Setting the Scene. Basic Concepts

Let us set the scene. There is Alice and Bob. We do not know what they think (unless they decide to tell us, but then – should we trust them?), but we can observe how they behave.

We know that Alice would like the future to be good to her. This may include the successful completion of what she is doing right now, her long-term plans or possibly the lack of damaging events in the near future. If we place Alice at the pedestrian crossing, she may simply want to cross the street safely - maybe not a particularly great achievement, but sometimes one that may be hard to achieve.

When Alice leaves the pavement and starts crossing the street, she become vulnerable. Every driver can easily hurt her, potentially in a way that will permanently and negatively impair her life - with little physical consequences to the driver or to his car. She is aware of this, and - seeing that the car driven by Bob is approaching - she must decide whether she is confident enough that the driver will slow down and let her walk across.

This is the image we start with: Bob behind the wheel, Alice at the pavement, considering whether she should cross the street or not. For that moment, the relationship between Alice and Bob emerges. In a second it will be gone, but currently Bob becomes an inseparable part of Alice's future. His actions (or inactions) may significantly impact on her life.

This book is about moments like this, moments that we experience throughout all our life: vulnerable to decisions of others yet dependent on them. Banks considering mortgage application, managers deciding about promotion, government regulating taxes, doctor suggesting a treatment... the list is very long. Should we be confident that their decisions will benefit our future?

This book concentrates on what can be called Alice's transactional assessment of confidence: the process that may eventually lead her to rely on Bob, in anticipation that Bob will support her goals. Such assessment is clearly transactional: Alice may be confident about Bob at certain moments in time (e.g. not on Friday night) and may do it only regarding certain subjects (e.g. not when it comes to classical philosophy). Her assessment of confidence within the scope of one transaction does not determine her assessment within other transactions. Her assessment is not necessary binary, as she may engage into the transaction at different levels.

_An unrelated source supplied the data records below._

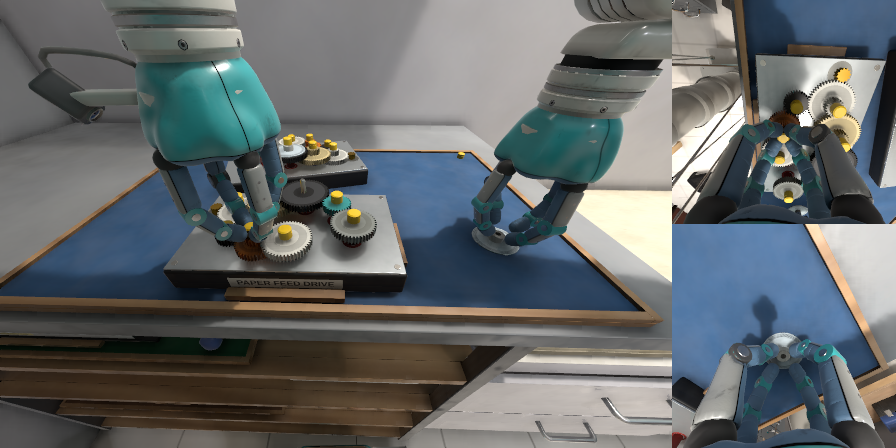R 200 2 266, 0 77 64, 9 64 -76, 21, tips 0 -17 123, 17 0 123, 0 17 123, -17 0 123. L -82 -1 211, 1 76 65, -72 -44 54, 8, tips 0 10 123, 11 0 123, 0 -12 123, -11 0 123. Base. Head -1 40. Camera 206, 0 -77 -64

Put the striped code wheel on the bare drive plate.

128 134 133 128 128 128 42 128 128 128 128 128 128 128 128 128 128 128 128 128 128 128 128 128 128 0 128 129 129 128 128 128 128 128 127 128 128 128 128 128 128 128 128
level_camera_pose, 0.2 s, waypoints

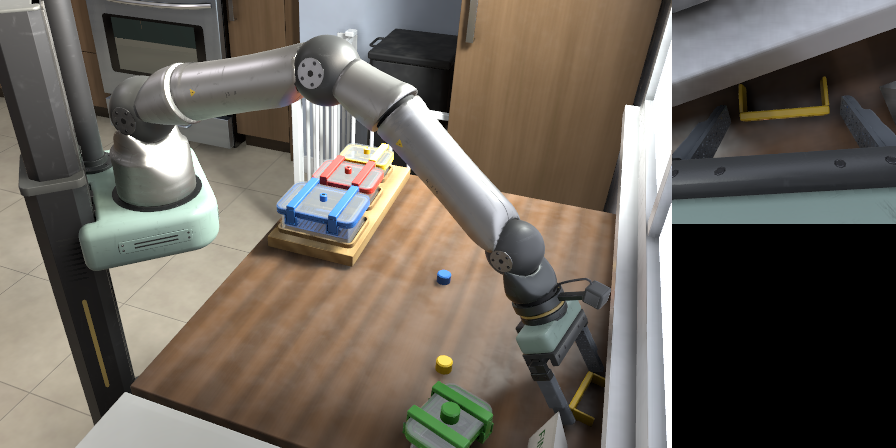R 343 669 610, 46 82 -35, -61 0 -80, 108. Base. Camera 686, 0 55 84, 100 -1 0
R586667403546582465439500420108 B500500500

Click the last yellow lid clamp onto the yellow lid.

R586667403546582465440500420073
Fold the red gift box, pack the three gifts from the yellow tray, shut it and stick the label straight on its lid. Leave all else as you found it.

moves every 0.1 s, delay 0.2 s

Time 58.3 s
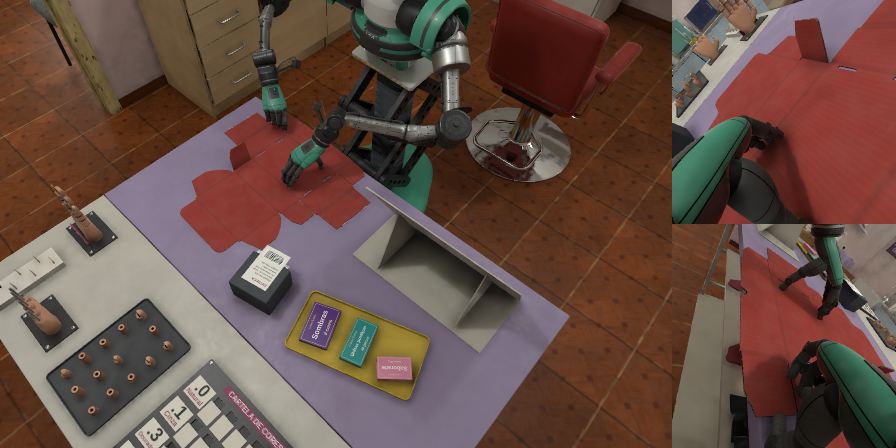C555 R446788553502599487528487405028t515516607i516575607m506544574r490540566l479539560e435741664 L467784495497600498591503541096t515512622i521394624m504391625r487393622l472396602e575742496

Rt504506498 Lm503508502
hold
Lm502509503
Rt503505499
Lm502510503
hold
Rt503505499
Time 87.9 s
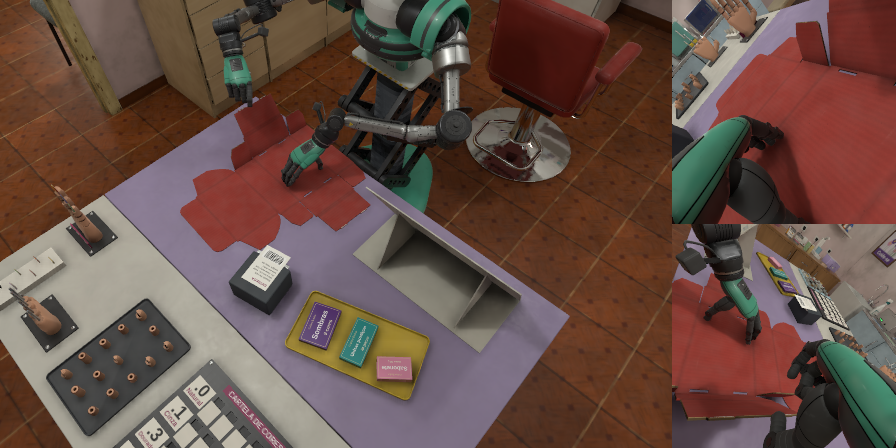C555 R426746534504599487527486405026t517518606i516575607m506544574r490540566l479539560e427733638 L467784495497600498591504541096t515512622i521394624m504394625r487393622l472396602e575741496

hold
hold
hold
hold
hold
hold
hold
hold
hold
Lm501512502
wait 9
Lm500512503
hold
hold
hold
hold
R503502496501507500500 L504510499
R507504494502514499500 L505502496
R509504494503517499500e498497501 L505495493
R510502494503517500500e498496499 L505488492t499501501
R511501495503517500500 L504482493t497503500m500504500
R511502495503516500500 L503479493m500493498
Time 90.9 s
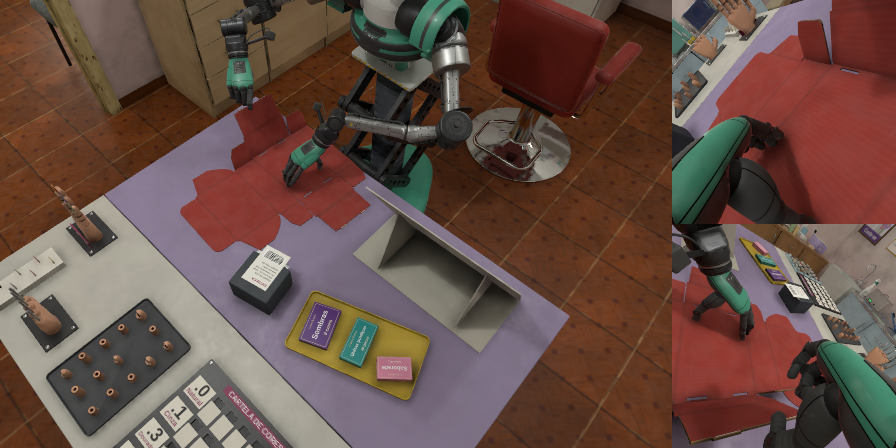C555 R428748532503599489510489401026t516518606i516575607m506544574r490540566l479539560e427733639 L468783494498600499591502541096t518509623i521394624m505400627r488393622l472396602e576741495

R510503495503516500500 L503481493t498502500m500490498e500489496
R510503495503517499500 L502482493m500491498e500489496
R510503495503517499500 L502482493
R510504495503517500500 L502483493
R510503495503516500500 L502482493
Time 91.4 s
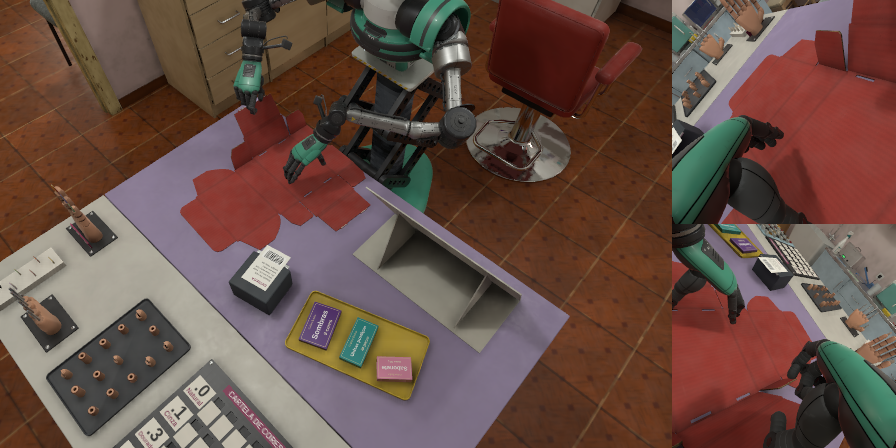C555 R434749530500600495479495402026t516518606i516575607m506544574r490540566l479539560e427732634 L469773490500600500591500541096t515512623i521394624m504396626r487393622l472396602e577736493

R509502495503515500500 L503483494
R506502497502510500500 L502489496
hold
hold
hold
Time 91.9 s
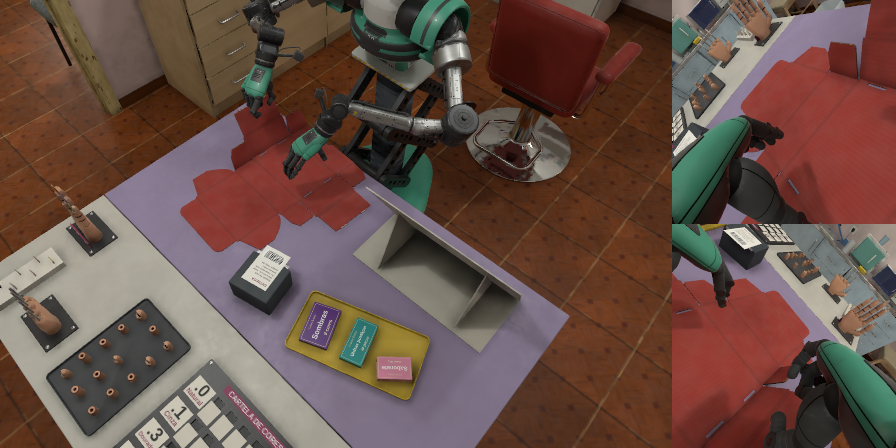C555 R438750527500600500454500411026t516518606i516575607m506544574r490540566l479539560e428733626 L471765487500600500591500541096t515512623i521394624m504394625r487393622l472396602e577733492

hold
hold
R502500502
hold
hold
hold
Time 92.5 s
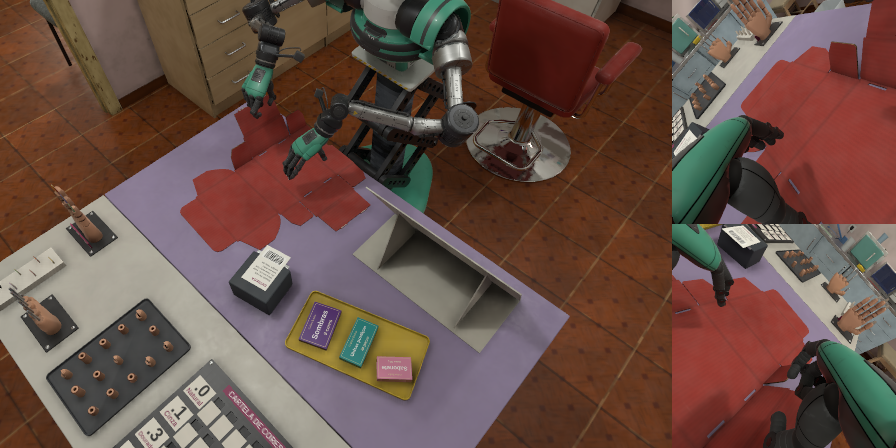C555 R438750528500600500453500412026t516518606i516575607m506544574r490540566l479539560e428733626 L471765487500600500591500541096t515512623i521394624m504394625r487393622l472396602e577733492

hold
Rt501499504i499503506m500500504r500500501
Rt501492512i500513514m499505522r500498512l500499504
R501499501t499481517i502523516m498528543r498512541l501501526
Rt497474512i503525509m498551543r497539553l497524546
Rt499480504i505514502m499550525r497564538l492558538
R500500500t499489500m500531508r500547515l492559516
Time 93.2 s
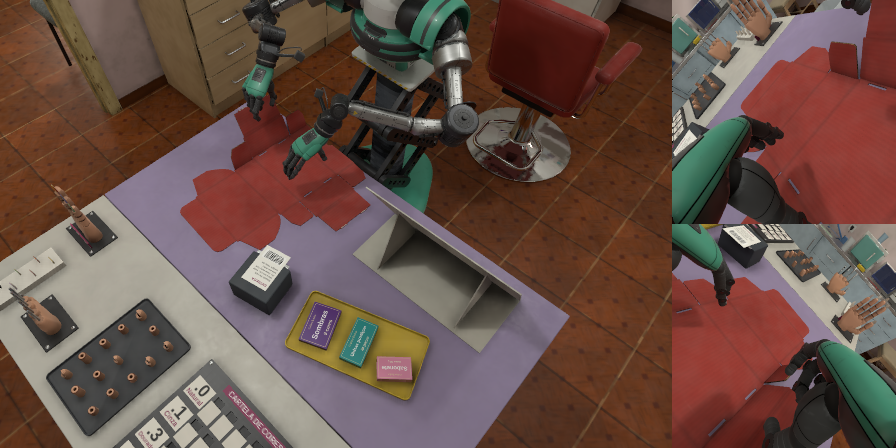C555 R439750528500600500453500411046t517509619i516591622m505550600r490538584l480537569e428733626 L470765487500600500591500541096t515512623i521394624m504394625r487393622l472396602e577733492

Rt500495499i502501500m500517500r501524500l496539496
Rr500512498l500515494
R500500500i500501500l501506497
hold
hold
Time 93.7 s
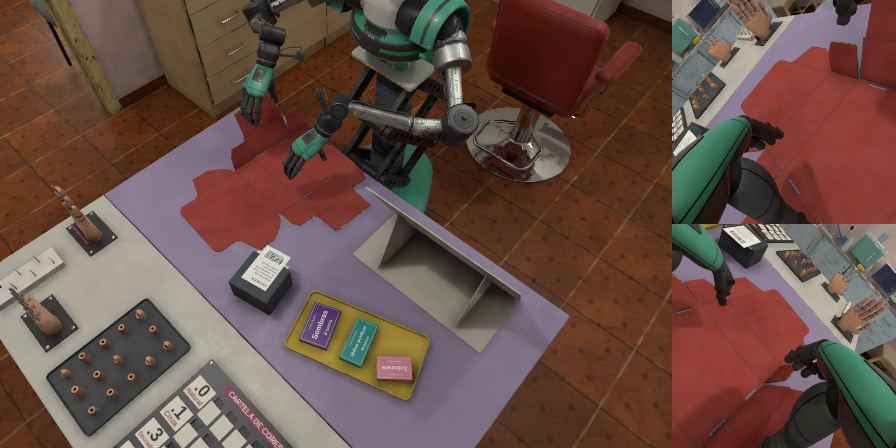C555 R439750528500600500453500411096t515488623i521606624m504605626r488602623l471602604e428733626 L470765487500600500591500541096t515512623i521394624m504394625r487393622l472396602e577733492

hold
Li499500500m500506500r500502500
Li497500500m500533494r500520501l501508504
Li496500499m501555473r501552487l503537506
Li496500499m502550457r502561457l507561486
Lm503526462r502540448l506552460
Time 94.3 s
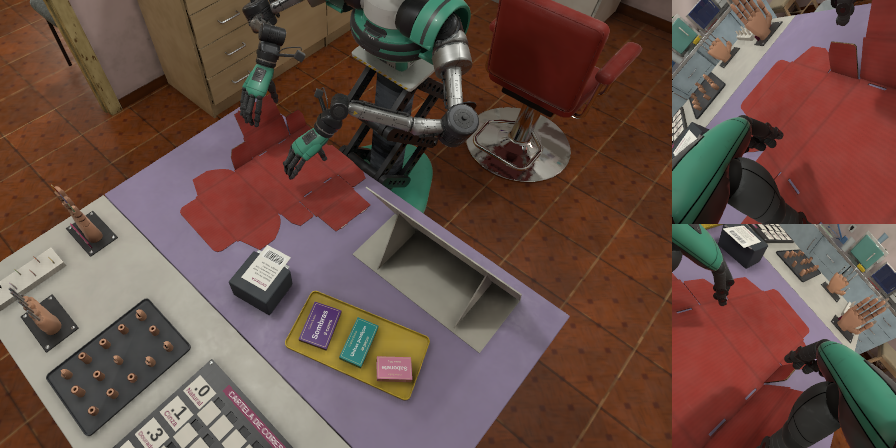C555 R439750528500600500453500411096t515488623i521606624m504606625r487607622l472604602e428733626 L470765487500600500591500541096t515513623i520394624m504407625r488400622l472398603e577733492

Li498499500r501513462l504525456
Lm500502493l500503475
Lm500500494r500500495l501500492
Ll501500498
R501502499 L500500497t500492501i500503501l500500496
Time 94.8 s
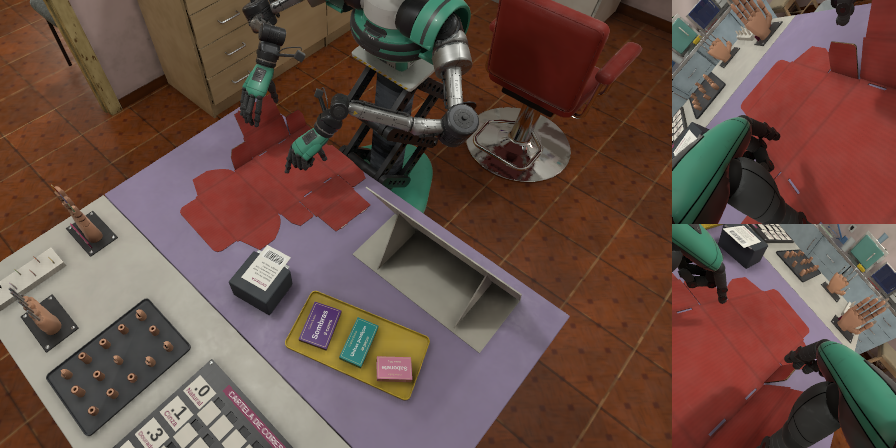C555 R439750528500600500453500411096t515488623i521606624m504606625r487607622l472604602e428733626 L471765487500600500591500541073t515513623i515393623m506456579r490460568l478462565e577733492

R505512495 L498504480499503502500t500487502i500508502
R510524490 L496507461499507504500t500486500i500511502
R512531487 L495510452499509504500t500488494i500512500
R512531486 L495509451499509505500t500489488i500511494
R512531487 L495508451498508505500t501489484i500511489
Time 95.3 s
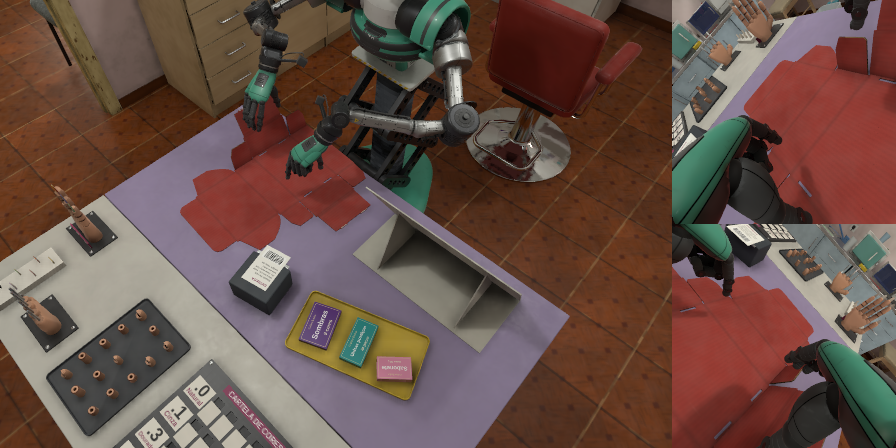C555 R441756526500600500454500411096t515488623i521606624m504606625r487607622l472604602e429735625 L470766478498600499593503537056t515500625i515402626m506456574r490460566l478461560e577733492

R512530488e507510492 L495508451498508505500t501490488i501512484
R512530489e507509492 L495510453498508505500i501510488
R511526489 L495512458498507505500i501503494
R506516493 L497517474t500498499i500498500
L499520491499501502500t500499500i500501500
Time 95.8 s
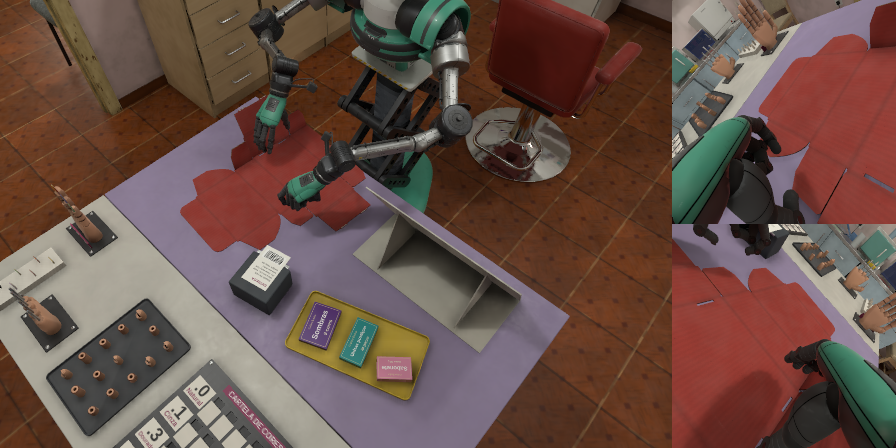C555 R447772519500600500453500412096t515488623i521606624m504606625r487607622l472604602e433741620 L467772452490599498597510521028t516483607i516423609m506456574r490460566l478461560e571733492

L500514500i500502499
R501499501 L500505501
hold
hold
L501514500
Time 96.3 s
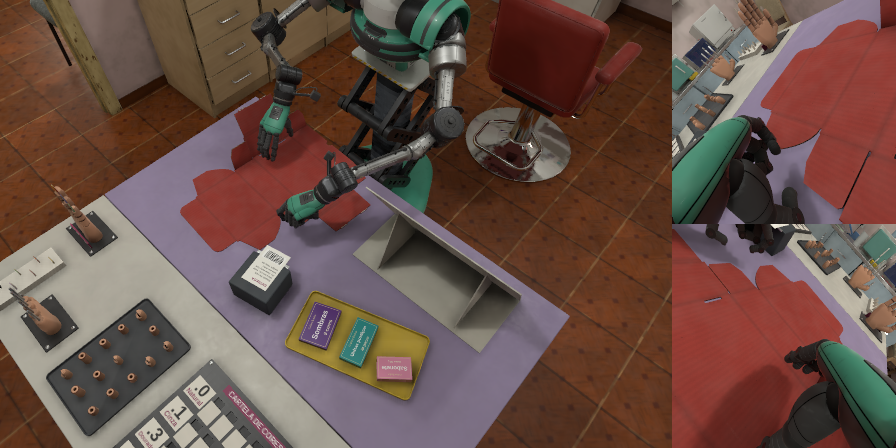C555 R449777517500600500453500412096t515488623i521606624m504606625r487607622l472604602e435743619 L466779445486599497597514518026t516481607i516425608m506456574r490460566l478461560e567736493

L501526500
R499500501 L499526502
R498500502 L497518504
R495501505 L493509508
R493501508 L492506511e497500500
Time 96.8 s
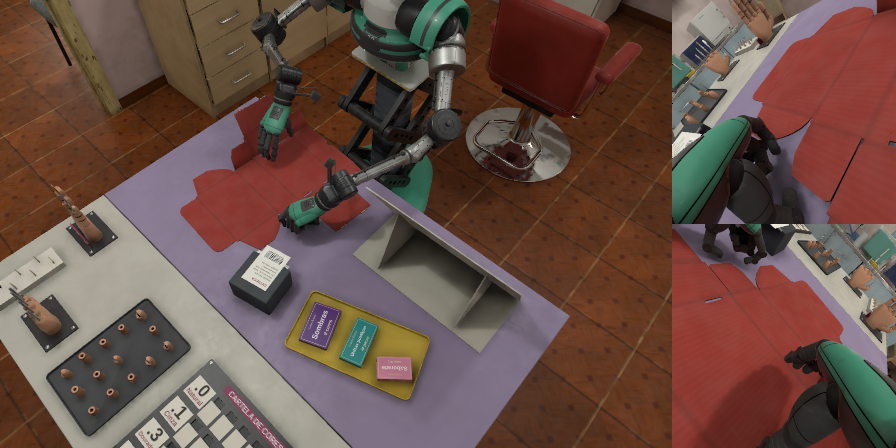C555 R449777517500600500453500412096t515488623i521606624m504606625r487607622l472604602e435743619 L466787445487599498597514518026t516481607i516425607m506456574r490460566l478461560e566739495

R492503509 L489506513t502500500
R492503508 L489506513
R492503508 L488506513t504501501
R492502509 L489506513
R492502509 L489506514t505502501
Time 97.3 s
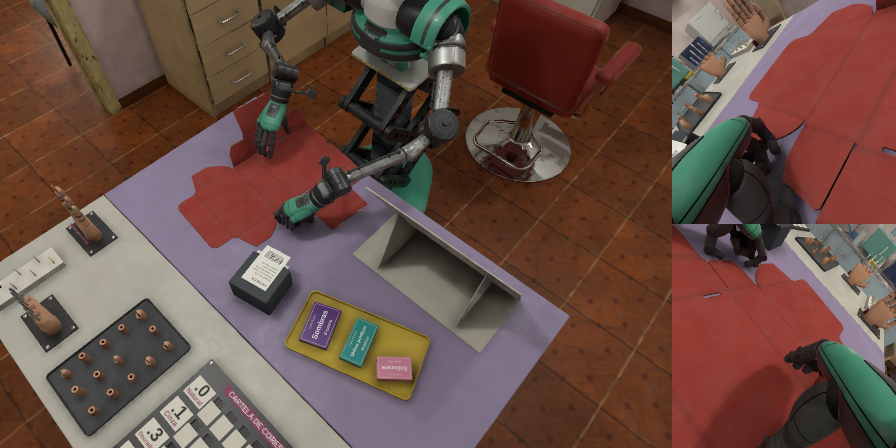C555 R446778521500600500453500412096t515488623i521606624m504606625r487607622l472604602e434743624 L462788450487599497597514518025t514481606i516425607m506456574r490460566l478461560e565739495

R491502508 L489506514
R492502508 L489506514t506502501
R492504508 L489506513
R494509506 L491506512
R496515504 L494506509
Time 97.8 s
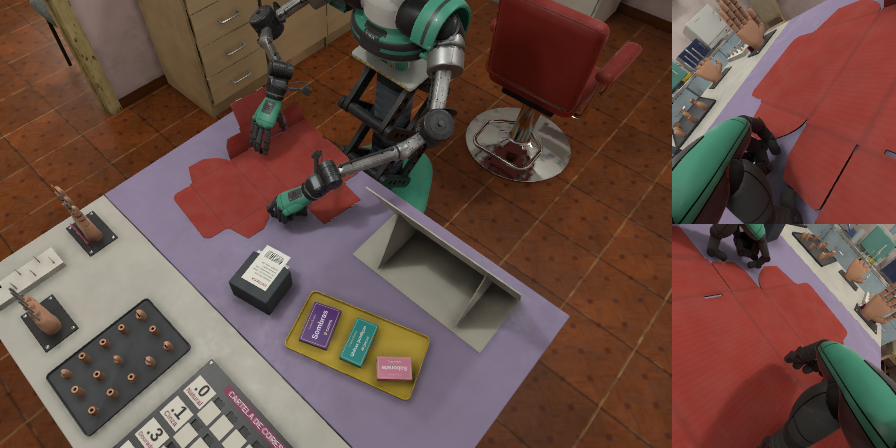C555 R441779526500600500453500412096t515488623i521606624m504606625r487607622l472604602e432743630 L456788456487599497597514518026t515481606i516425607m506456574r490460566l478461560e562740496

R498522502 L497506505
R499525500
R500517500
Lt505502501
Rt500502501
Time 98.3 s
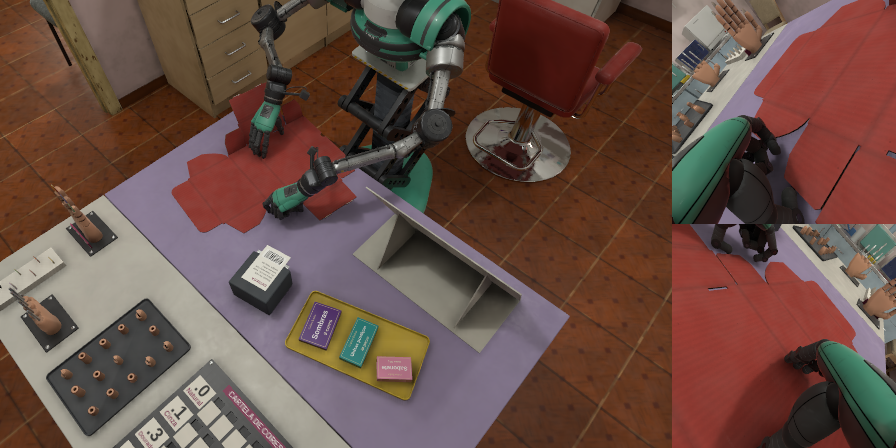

Another interesting aspect of this relationship is Alice's willingness and ability to improve Bob, her long-term relational decision about confidence. We will see later that Bob may behave in a desired manner because this is in his nature or because he has been forced to behave. Further, his behaviour may be altered by the fact that Alice is confident about him. From the long-term perspective, Alice may be sometimes better off if she spends some effort on strengthening Bob's good nature, rather than using enforcement tools on him. In the future, it will save her hassle (and the cost) of dealing with the battery of instruments designed to coerce Bob.

As Alice and Bob are increasingly interacting through and with a help of digital media, another concept becomes important. Trust management can be understood as technical replication, processing and enforcement of confidence that already exists in the social world. For example, if Alice is confident about Bob, she may be willing to give him a token that can be verified later by an infrastructure managed by Alice. Here the token becomes a technical representation of a confidence that existed at certain moment between Alice and Bob. The notion of trust management will be particularly important if we assume that neither Alice not Bob must necessarily be humans.